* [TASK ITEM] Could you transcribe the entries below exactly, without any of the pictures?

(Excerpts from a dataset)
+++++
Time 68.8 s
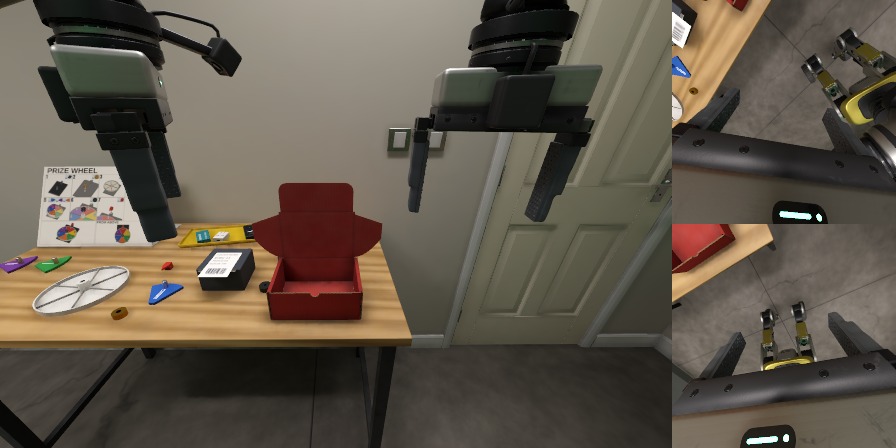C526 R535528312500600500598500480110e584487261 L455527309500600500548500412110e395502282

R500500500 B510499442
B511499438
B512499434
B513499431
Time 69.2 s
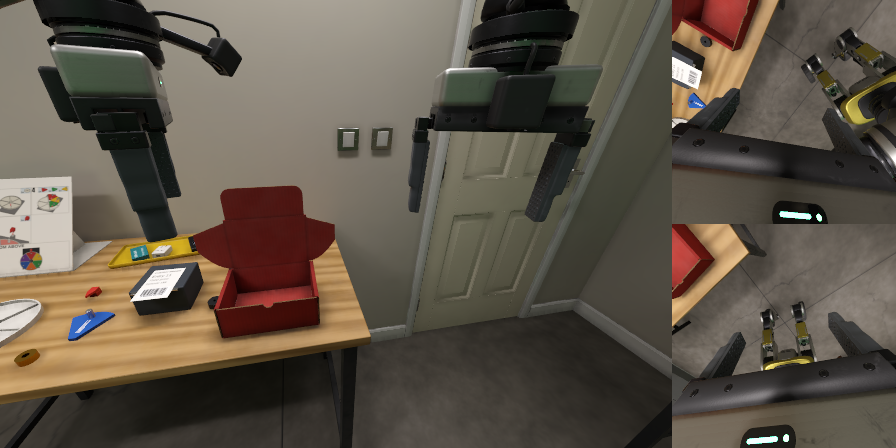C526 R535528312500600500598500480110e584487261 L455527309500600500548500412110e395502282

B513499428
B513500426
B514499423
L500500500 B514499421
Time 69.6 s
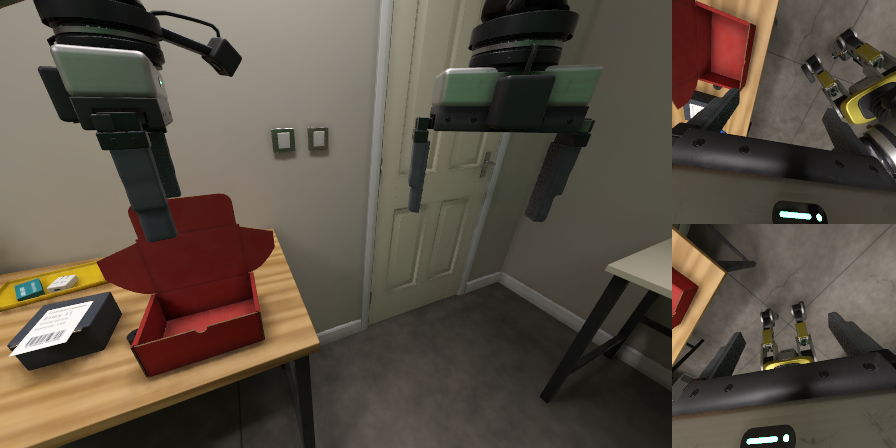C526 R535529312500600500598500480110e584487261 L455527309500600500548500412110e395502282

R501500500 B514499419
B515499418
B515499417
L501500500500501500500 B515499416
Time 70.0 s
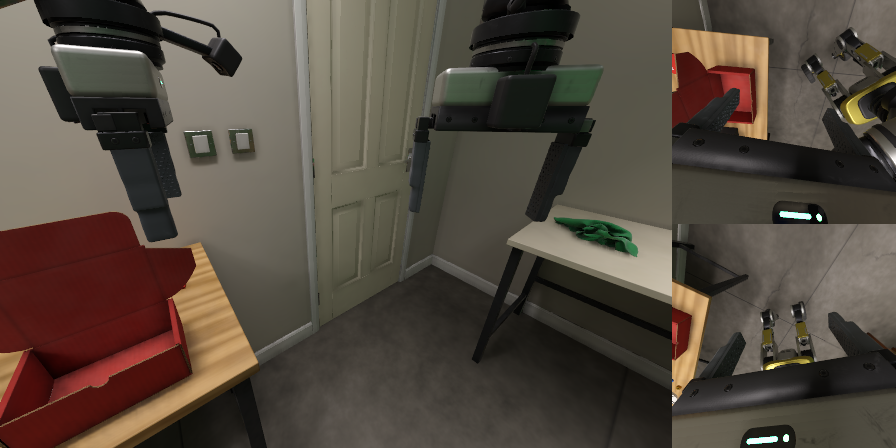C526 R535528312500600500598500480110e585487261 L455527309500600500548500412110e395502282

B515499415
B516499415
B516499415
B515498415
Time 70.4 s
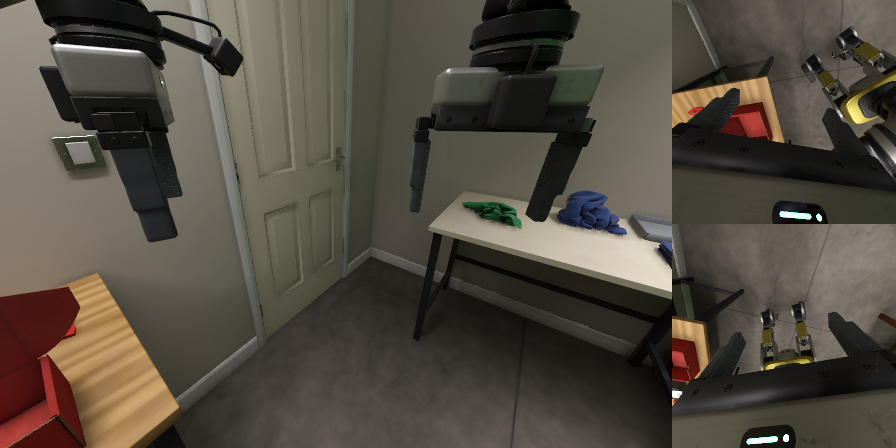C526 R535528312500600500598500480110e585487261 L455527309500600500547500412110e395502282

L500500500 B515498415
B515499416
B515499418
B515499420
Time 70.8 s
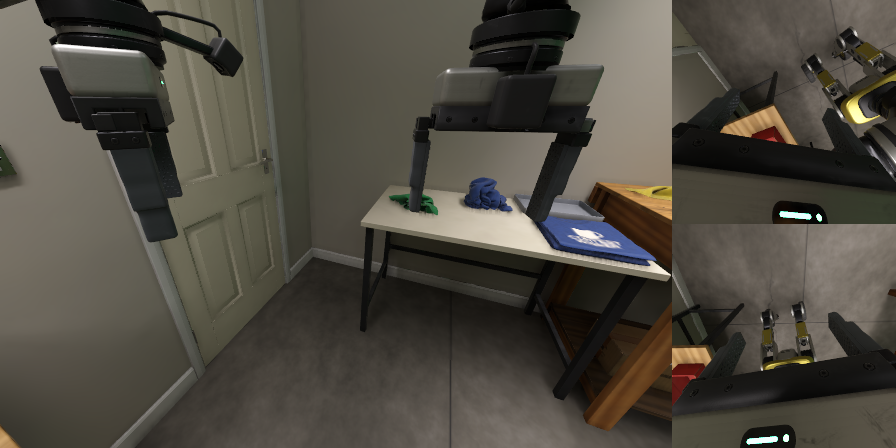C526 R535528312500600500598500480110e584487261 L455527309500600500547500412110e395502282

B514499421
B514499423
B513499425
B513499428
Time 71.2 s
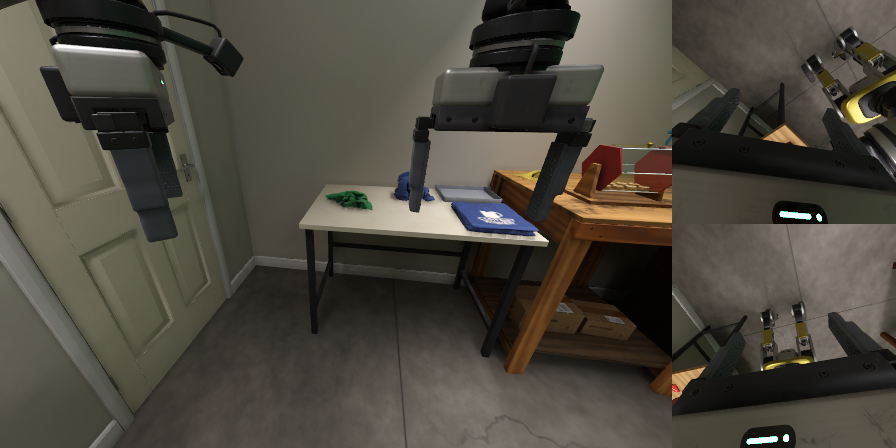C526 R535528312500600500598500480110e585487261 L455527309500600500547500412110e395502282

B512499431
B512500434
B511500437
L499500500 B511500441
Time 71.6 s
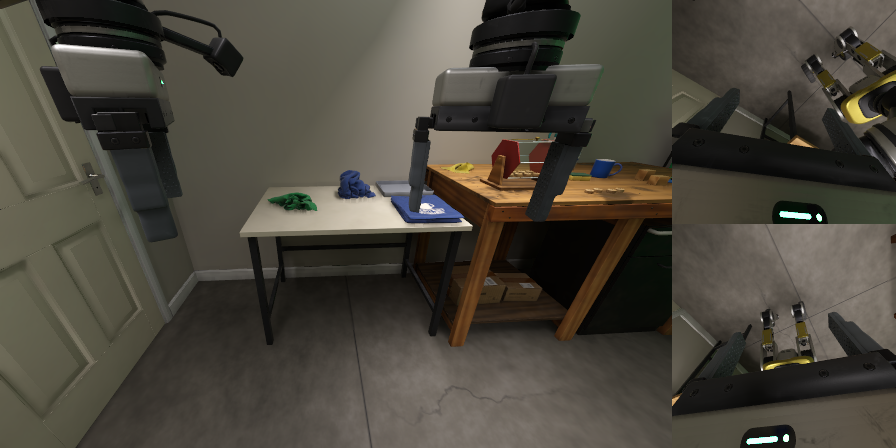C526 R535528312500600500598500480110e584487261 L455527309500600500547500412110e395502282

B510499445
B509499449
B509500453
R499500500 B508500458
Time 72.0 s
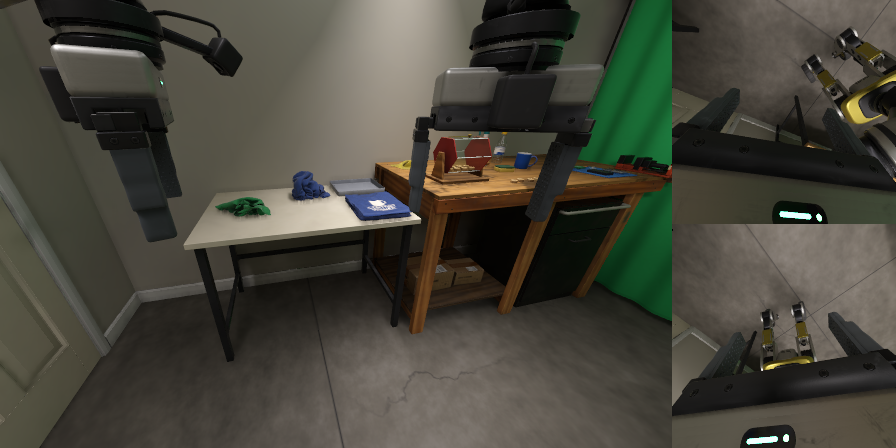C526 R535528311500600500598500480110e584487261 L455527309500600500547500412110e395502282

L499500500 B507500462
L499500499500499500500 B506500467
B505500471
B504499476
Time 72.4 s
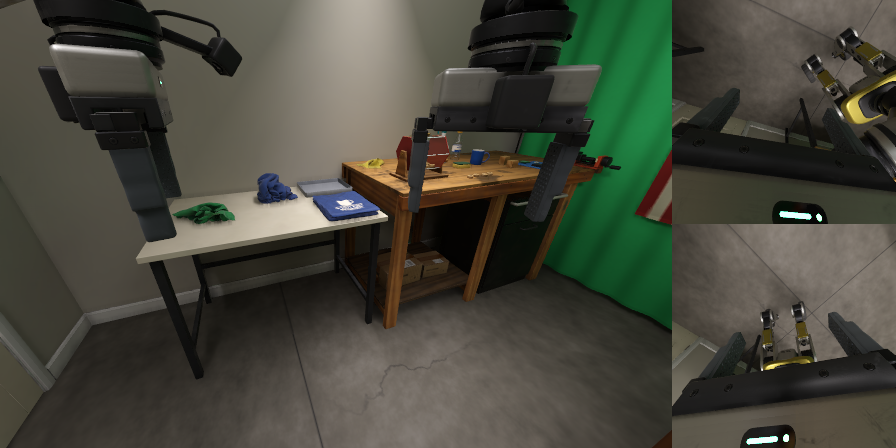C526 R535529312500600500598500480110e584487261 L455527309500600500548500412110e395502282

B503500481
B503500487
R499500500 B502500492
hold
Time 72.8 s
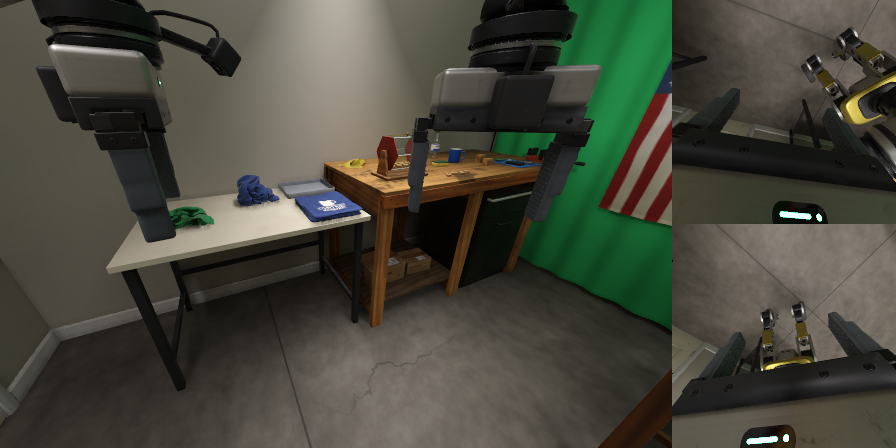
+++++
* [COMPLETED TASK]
Time 68.8 s
C526 R535528312500600500598500480110e584487261 L455527309500600500548500412110e395502282

R500500500 B510499442
B511499438
B512499434
B513499431
Time 69.2 s
C526 R535528312500600500598500480110e584487261 L455527309500600500548500412110e395502282

B513499428
B513500426
B514499423
L500500500 B514499421
Time 69.6 s
C526 R535529312500600500598500480110e584487261 L455527309500600500548500412110e395502282

R501500500 B514499419
B515499418
B515499417
L501500500500501500500 B515499416
Time 70.0 s
C526 R535528312500600500598500480110e585487261 L455527309500600500548500412110e395502282

B515499415
B516499415
B516499415
B515498415
Time 70.4 s
C526 R535528312500600500598500480110e585487261 L455527309500600500547500412110e395502282

L500500500 B515498415
B515499416
B515499418
B515499420
Time 70.8 s
C526 R535528312500600500598500480110e584487261 L455527309500600500547500412110e395502282

B514499421
B514499423
B513499425
B513499428
Time 71.2 s
C526 R535528312500600500598500480110e585487261 L455527309500600500547500412110e395502282

B512499431
B512500434
B511500437
L499500500 B511500441
Time 71.6 s
C526 R535528312500600500598500480110e584487261 L455527309500600500547500412110e395502282

B510499445
B509499449
B509500453
R499500500 B508500458
Time 72.0 s
C526 R535528311500600500598500480110e584487261 L455527309500600500547500412110e395502282

L499500500 B507500462
L499500499500499500500 B506500467
B505500471
B504499476
Time 72.4 s
C526 R535529312500600500598500480110e584487261 L455527309500600500548500412110e395502282

B503500481
B503500487
R499500500 B502500492
hold
Time 72.8 s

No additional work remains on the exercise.